MGM’s Optimism Amid Challenges
Even with the setbacks, Halkyard stayed positive during his board appearance. He argued that Las Vegas still offers great deals, from affordable shows to dining options that beat out other destinations.
MGM’s leadership, including CEO Bill Hornbuckle, has echoed this view in recent months. In October 2025, Hornbuckle called negative headlines about the city “silly” and urged operators to focus on value for customers.
History shows Las Vegas rebounds strong, Halkyard said, pointing to past recoveries after economic dips. He referenced how the city bounced back from the 2008 recession and the COVID-19 shutdowns.
To adapt, MGM is pushing digital strategies and eyeing growth in areas like online gaming. Halkyard mentioned potential expansions in new states for iGaming, which could offset physical visitation losses.
The company isn’t alone in this optimism. Industry reports from groups like CDC Gaming highlight that convention business remains a bright spot, even if leisure travel has slowed.
Here’s a quick look at Las Vegas visitation trends over recent years:
| Year | Total Visitors (Millions) | Change from Previous Year |
|---|---|---|
| 2023 | 40.8 | +5% |
| 2024 | 41.2 | +1% |
| 2025 (YTD) | Approximately 32 (projected full year around 38) | -8% |
This table, based on Las Vegas Convention and Visitors Authority data through July 2025, underscores the shift.
Broader Impacts on the Industry and Economy
The visitation dip affects more than just MGM. Smaller operators and local workers are feeling the strain, with some reports of reduced hours for casino staff.
Economists tie this to wider U.S. trends, like inflation hitting middle-class budgets. A July 2025 report from the authority noted an 11.3% drop in June visitors and a 10.7% fall in conference attendance.

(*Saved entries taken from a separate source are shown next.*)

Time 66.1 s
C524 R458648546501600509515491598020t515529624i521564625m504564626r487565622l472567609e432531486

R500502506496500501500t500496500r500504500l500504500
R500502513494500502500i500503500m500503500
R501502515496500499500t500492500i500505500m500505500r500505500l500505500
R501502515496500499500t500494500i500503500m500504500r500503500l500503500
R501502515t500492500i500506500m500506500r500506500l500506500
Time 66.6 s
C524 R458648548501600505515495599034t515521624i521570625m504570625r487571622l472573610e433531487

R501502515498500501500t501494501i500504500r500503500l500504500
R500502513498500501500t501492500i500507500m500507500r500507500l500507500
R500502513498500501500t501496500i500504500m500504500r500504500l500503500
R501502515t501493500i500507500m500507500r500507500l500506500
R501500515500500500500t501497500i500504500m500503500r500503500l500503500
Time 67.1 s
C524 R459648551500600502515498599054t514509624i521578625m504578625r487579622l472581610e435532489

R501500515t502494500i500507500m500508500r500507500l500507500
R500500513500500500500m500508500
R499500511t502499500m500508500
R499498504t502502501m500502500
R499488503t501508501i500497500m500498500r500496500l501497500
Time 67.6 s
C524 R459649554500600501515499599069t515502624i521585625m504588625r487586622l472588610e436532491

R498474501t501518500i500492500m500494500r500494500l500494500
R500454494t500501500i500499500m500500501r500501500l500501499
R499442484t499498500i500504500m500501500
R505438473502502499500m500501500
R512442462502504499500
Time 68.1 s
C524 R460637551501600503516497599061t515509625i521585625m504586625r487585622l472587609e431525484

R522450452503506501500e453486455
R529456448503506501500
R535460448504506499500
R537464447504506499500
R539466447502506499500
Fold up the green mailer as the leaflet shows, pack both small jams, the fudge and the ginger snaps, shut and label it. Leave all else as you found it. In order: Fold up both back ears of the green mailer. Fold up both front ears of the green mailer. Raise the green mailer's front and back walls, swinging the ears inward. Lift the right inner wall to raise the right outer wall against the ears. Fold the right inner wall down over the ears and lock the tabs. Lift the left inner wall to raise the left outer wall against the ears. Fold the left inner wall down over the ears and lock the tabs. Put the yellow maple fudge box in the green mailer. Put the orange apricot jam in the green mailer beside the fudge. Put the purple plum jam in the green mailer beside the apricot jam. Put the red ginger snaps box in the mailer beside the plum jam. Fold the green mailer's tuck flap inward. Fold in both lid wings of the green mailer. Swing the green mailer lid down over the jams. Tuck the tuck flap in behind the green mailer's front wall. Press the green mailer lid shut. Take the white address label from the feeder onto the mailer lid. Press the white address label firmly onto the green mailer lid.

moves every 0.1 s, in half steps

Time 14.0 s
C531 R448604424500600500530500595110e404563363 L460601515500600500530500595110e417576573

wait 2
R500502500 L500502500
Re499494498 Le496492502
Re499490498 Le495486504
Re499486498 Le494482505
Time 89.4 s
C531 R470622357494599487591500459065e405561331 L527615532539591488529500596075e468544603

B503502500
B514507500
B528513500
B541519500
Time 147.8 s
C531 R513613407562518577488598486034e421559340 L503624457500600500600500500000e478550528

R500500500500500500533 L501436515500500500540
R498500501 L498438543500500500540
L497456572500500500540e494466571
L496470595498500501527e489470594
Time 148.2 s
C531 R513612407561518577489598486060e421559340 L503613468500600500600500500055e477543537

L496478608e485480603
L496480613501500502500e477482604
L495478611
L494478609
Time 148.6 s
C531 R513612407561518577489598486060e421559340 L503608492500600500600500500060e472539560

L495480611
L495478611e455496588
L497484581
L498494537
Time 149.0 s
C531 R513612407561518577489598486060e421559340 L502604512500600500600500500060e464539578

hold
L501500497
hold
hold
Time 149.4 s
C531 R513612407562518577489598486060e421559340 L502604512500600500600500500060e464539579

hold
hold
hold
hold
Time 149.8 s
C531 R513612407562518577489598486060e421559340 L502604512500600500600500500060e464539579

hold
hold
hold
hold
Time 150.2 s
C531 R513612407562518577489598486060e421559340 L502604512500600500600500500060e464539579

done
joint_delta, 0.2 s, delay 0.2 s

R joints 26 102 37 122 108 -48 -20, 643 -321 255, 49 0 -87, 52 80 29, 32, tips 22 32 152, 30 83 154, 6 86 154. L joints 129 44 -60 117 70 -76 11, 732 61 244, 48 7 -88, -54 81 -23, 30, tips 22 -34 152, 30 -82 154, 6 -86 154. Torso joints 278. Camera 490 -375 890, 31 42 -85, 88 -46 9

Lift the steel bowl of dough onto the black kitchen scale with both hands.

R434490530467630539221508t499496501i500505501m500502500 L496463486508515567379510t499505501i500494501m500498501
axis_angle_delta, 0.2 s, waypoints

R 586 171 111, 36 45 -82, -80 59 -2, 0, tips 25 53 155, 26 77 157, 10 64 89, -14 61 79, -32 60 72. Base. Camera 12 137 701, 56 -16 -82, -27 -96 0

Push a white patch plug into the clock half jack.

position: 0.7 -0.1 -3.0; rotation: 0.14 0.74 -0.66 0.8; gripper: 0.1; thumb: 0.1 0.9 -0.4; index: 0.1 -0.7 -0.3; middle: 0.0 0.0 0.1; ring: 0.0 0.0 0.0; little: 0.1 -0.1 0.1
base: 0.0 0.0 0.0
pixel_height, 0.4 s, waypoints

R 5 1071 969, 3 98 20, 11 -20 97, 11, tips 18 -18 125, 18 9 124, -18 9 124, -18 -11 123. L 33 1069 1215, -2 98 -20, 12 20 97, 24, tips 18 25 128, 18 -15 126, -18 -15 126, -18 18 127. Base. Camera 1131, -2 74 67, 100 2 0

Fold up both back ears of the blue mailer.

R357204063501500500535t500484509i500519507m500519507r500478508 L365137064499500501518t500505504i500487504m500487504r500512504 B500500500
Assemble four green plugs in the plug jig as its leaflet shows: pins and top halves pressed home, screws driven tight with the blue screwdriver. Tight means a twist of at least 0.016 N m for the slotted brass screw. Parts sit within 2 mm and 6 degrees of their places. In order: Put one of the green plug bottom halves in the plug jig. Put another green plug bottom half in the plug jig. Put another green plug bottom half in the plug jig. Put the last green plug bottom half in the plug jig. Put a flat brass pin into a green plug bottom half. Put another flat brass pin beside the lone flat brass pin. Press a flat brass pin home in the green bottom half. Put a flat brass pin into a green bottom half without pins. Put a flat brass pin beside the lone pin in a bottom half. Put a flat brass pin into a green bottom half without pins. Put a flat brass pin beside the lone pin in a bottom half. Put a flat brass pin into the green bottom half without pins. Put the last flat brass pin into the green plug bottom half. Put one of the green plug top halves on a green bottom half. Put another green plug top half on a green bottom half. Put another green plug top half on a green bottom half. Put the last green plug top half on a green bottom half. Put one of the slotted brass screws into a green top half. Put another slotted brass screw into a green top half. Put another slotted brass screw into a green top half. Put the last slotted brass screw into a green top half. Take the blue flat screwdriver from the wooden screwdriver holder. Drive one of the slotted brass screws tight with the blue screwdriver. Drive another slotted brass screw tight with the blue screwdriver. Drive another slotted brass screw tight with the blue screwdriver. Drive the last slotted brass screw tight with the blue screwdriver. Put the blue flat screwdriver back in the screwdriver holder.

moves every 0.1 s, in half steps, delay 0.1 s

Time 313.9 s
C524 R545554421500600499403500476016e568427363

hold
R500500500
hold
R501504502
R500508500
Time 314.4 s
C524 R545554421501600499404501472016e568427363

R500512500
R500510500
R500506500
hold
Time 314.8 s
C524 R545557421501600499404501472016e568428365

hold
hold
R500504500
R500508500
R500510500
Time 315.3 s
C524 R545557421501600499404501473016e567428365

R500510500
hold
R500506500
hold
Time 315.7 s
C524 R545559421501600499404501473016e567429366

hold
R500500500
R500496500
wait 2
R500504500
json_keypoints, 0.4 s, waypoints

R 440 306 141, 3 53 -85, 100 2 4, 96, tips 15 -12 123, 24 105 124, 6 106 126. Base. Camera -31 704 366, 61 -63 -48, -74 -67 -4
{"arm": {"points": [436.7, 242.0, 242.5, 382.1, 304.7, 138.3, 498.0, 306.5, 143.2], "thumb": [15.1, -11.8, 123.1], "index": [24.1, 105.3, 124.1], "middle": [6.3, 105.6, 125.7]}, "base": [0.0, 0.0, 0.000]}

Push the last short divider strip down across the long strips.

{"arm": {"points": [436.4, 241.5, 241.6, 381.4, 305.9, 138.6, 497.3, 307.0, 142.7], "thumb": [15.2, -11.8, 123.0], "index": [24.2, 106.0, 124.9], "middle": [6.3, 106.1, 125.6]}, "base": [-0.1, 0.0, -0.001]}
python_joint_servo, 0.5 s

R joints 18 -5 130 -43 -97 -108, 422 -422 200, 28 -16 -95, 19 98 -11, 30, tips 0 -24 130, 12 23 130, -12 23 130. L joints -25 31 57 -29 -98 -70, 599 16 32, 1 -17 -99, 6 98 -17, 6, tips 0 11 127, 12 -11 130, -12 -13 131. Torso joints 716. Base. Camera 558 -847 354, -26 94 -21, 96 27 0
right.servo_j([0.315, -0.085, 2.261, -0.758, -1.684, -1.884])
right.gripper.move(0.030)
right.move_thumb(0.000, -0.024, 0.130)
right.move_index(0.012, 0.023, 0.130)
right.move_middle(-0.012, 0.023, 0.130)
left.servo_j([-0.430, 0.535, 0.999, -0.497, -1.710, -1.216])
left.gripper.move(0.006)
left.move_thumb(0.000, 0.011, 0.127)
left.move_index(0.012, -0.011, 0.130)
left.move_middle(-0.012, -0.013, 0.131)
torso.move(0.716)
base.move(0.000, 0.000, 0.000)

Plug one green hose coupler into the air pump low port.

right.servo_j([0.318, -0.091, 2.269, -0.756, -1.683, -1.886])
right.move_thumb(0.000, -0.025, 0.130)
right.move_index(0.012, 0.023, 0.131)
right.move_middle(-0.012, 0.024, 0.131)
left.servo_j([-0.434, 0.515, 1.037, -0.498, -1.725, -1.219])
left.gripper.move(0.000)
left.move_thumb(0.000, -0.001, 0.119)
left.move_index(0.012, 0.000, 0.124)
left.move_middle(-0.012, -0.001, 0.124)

If California traffic doesn’t pick up, Las Vegas could see ongoing revenue hits into 2026. Halkyard’s testimony suggests MGM is preparing by diversifying, such as strengthening ties with international markets.
On a positive note, events like major sports games and concerts continue to draw crowds. Halkyard highlighted that while drive-ins are down, fly-in visitors from farther away might help fill the gap.
Experts recommend that tourists watch for deals, as hotels adjust prices to lure back crowds. This could mean better rates for rooms and attractions in the coming months.
Looking Ahead for Las Vegas Recovery
Halkyard’s board appearance followed CEO Hornbuckle’s in October 2025, where similar themes emerged. Both leaders emphasize innovation, like digital betting platforms, as key to future growth.
MGM is also excited about international projects, including an integrated resort in Osaka, Japan, which Halkyard called a top opportunity in gaming as of September 2024.
Challenges remain, but the city’s track record gives hope. Past data from the Nevada Gaming Control Board shows tourism often surges after slumps, driven by marketing pushes and economic upturns.
This story hits home for many who love Vegas trips or work in tourism. It reminds us how connected regional economies are, with California’s woes rippling to Nevada.